Last Acts: A Vision for Better Care at the End of Life

Music to the Ears of the Dying

By: Harris K

Published: December 30, 2004

Sometimes there's just no medical substitute for the soul-soothing power of music. Operating on that premise since 1992, the Chalice of Repose Project, based in Missoula, Mont., has relieved both the mental and physical pain of countless patients facing the end of life.

The project operates as an end-of-life patient care program dedicated to lovingly serving the physical and spiritual needs of the dying through the use of prescriptive music. Housed within the 195-bed acute care facilities of St. Patrick Hospital, the Chalice of Repose Project makes use of a relatively new field of music called music-thanatology.

The field was developed by Therese Schroeder-Sheker and seeks to offer patients and loved ones something meaningful and calming when medical interventions are no longer beneficial.

From its earliest inception, the Chalice of Repose Project vision has been to lovingly serve the physical and spiritual needs of the dying with the delivery of prescriptive music, live at the bedside of the dying person, comments Schroeder-Sheker. “Patients are not wired or connected to more invasive technologies, electrodes or probes. No additional medical apparatus is involved in either delivering or receiving prescriptive music.”

Chalice of Repose practitioners attend deathbed vigils with only their harps and their voices as an offering. The live music is played at the patients' bedside and is designed specifically for the patients' needs. The musical caregiver sets up next to the bed and delivers restful, peaceful harmonies that can facilitate what they describe as “the unbinding process that is central to a peaceful, blessed death.”

It is the beats, the rhythms, and the tone of the music that carry the power to stimulate and soothe processes in the physical body. Practitioners and patients of this therapy notice physiological changes in the patient's nervous, respiratory, circulatory, and metabolic systems. The physical and emotional relief that these changes bring can account for the reduced pain and anxiety that so typically accompany the final hours of debilitating disease.

“Prescriptive music reflects the constantly changing physiological condition of the patient as evidenced by continually monitored vital signs,” says Schroeder-Sheker. “We underscore the differences between live music and prescriptive music. Prescriptive music cannot be prerecorded, for then it could not be responsive to actual fluctuating respiratory patterns, for example, or the sudden spike of an inflammatory condition.”

Throughout the six-and-a-half-year history of the unique program, the professional music-thanatologists have attended over 2000 deathbed vigils. The graduate program is rigorous, encompassing four semesters with over 900 contact hours in five tracts: academic, musical, medical, clinical, and interior. Among these and other commitments, students must complete a year-long clinical internship, a professional paper, and numerous, comprehensive exams.

The scientific basis for music-thanatology stems from Schroeder-Sheker's 25 years of clinical work with the dying.

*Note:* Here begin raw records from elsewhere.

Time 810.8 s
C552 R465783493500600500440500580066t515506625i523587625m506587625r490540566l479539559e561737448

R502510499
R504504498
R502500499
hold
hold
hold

However, the historical and spiritual basis for the work finds roots in monastic medicine, developed at the medieval monastery of Cluny, France.

“We look deeply into the nature of health, illness, disease, life and death,” says Schroeder-Sheker. “Our modern-day inspiration, of course, is palliative medicine.”

It is important to note that music-thanatology is a different field from music therapy. Music-thanatology carries a focus solely based on palliative medicine and care of the dying. Music-thanatologists are caregivers with specific education in medicine and end-of-life care. It is that specific nature of the field, among other differences, which sets it apart. By contrast, music therapy is a field focusing on the assessment of emotional well-being, physical health, social functioning, communication abilities, and cognitive skills through musical responses.

Chalice of Repose practitioners are finding that their work is confidently supported by the physicians and nurses at St. Patrick's Hospital. The practice offers these doctors something they can offer families and patients when “heroic” measures to save a life are no longer feasible. The comfort and beauty that the harpists' therapy brings to a patients' bedside can quite often be the best way for a dying patient to let go of physical fears and spiritual reservations.

Although the job of a music-thanatologist at St. Patrick's Hospital is quite often hectic, the practitioners take comfort in the visible fruits of their labor. It is not uncommon for The Chalice of Repose office to receive letters, calls, pop-in visits and memorial contributions on almost every day of the week. With these daily reminders of success all around, this innovative program has positioned itself to be a vital standard component of supportive care of the dying.

This article was posted on www.lastacts.org on May 6, 1999.

Editor's Note: This article was originally published on www.lastacts.org, the Web site for Last Acts, formerly a national program of the Robert Wood Johnson Foundation. Be advised that the content of this article might be dated or inaccurate. The Foundation is reprinting the article here as a matter of general and historical interest.